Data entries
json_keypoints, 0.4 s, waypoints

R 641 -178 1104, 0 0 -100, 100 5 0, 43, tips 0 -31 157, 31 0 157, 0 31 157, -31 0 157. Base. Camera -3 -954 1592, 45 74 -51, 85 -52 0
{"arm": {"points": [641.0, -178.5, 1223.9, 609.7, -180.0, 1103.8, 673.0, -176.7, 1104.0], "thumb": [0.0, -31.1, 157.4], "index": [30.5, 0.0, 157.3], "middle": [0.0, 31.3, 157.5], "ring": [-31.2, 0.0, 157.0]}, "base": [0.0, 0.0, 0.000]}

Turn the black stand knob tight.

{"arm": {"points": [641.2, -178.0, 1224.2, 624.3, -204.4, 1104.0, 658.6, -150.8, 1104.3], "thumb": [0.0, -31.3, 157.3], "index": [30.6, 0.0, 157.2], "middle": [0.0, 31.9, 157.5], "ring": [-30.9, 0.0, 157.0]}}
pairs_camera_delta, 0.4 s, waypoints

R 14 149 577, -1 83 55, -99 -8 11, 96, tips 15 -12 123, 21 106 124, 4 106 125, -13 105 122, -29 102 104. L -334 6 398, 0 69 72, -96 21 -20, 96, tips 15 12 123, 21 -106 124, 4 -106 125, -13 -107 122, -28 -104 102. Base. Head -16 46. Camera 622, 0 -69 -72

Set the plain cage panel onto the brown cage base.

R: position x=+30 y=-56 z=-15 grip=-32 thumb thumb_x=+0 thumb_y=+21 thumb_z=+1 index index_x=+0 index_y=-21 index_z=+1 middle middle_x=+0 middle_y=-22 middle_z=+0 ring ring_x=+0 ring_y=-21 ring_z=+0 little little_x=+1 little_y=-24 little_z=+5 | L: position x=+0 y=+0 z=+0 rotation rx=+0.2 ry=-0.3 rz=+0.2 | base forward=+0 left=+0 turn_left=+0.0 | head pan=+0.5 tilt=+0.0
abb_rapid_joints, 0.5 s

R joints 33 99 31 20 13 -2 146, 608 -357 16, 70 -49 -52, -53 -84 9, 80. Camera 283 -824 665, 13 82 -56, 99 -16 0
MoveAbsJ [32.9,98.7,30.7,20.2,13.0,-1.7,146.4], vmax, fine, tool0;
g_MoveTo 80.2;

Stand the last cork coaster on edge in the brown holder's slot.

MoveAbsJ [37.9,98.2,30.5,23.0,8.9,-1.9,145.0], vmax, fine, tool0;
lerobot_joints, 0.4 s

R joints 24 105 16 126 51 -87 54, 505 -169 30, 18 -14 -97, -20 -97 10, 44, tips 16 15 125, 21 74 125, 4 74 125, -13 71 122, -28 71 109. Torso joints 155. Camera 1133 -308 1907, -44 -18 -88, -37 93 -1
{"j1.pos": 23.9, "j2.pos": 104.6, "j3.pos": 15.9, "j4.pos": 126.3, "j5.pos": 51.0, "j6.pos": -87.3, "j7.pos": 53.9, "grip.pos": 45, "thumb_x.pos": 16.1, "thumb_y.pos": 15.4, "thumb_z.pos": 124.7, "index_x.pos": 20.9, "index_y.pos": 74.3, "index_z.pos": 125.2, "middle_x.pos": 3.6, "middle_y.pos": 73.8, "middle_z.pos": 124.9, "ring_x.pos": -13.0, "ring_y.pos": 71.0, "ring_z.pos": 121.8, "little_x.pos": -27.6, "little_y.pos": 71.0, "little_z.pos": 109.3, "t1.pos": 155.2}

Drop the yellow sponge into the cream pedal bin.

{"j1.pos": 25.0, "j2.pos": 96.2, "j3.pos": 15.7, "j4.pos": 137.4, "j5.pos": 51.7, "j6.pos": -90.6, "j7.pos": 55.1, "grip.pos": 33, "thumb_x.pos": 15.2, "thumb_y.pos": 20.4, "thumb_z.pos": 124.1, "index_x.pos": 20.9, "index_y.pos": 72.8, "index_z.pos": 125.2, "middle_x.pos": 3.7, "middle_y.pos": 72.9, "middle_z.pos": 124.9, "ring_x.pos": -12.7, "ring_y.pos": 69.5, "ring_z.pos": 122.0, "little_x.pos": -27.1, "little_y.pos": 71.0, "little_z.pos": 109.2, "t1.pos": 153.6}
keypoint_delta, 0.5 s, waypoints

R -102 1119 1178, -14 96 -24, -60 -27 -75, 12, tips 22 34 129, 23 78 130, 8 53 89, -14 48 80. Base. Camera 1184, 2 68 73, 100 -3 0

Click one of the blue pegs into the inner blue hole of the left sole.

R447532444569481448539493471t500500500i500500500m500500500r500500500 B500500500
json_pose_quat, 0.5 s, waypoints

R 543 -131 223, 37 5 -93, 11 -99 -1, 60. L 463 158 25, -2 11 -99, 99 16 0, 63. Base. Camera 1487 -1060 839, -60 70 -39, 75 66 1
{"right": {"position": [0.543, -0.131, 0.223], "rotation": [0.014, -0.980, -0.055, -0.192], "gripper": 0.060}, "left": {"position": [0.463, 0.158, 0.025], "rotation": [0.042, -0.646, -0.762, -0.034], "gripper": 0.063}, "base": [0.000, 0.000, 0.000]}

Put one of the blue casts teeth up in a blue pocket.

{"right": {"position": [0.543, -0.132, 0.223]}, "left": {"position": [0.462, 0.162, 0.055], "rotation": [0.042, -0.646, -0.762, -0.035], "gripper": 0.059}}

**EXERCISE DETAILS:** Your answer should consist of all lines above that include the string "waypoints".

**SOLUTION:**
json_keypoints, 0.4 s, waypoints
pairs_camera_delta, 0.4 s, waypoints
keypoint_delta, 0.5 s, waypoints
json_pose_quat, 0.5 s, waypoints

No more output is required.